You can read all blog posts at http://www.generationsofnewyork.com
The New York Times reported last week (July 20 story by Nina Bernstein) that some managed long term care insurance plans (MLTCs) operating for Medicaid patients arbitrarily reduced the number of hours of care to some of the most vulnerable and high cost aged and disabled patients. Most of the complaints centered on a few plans. 56% of the complaints were about Senior Health Partners of Health First in the New York City area. In fair hearings over 80% of these cuts were reversed.
Health advocates in the Medicaid Matters NY coalition of over 100 nonprofit organizations issued a report saying the reversal of these cuts indicates that some of these MLTC plans were arbitrarily reducing home care hours for clients. The Times story profiled a woman whose weekly hours were cut from 50 to 25. The plans have argued that managed long term care was designed to reduce expenditures on high cost users. However, the plans are also supposed to be “managing” the client’s care and maintaining quality not just cutting hours and costs. Many persons like the woman profiled are left struggling to find a way to manage without the help they have had. A lawsuit is also being filed by elder law attorneys on behalf of some clients against their managed care companies.

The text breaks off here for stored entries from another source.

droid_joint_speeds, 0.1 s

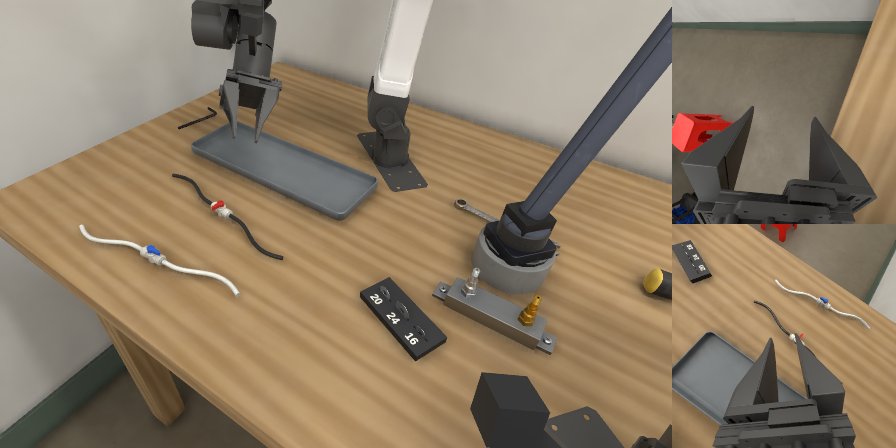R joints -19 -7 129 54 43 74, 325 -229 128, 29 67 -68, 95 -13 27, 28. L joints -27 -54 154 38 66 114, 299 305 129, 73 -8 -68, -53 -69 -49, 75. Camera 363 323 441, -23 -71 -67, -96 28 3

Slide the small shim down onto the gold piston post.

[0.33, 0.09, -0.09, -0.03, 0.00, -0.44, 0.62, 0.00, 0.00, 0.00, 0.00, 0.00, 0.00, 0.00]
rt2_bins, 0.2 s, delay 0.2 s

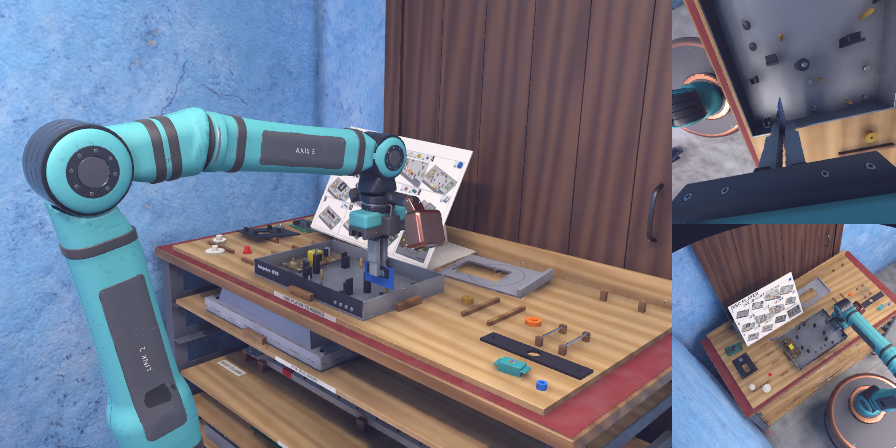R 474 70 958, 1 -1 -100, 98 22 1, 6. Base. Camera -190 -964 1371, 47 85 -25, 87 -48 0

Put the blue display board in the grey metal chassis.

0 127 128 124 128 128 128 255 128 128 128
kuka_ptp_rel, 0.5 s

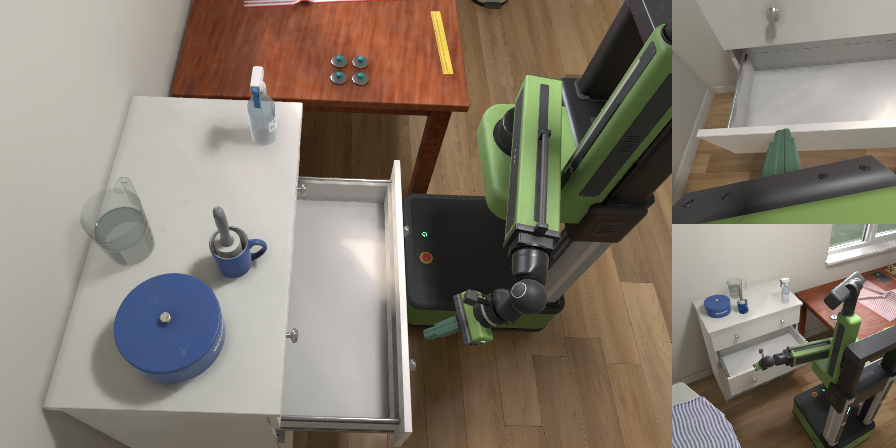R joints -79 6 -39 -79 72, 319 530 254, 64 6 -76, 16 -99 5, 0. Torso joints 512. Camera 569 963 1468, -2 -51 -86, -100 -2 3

The state has moved in recent years to require most Medicaid beneficiaries needing long term care to enroll in managed care plans or be automatically placed in one. Advocates have expressed concerns from the beginning that this new policy was untested and that there are dangers that could result in many clients losing care in order to lower costs. The financial incentives in the program favor cost cutting: plans are generally paid a set rate and they can save what isn’t spent. The state has argued that care would be better managed and beneficiaries would get more comprehensive care. That may be true if plans do it right but it is costly to provide all the care needed and some companies that tried to provide extensive services like Senior Whole Health went out of business in some upstate areas.
The state says that 87% of those in managed long term care expressed satisfaction in surveys they have done. That number may not show those who haven’t responded or are too ill to respond. And, even 13% of people being dissatisfied is not acceptable if their health care has declined or been threatened with cuts.
This is an unacceptable situation that was predictable when you put the most vulnerable with the highest costs under a system that financially rewards plans for less care and allows for arbitrary and capricious cost cuts. The state likes to pride itself on changing health services to an “evidence based” model that requires state money spent to prove that it has been effective in meeting its stated goals. Perhaps there are some efficiencies that can be achieved with managed long term care but where is the care coordination and “evidence based” component of these decisions that proves that all of these plans are maintaining or improving the quality of care?